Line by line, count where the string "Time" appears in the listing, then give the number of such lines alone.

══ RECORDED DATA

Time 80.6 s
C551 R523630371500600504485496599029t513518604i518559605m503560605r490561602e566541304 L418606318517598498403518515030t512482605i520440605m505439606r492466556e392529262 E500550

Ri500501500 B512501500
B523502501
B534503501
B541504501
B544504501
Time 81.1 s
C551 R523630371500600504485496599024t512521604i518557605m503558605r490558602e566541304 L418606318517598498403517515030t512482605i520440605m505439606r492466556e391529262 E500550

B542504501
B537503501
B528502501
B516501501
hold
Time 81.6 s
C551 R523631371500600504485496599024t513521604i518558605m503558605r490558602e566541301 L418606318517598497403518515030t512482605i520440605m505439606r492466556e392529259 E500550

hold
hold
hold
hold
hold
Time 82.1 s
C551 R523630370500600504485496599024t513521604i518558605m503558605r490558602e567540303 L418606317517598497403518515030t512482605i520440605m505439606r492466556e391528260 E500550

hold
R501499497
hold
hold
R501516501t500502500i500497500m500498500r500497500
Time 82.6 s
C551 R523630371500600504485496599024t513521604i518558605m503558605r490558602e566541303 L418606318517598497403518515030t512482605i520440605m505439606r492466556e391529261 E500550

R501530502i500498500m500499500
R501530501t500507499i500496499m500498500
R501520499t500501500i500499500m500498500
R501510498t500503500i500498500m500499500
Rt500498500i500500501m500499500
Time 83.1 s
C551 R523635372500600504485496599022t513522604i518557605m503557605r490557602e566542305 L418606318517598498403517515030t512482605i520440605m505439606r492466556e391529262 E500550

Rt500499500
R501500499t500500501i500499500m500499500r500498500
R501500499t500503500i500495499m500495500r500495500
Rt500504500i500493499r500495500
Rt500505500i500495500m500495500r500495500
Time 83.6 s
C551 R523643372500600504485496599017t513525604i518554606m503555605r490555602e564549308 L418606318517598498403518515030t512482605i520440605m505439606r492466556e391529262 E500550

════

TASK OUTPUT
7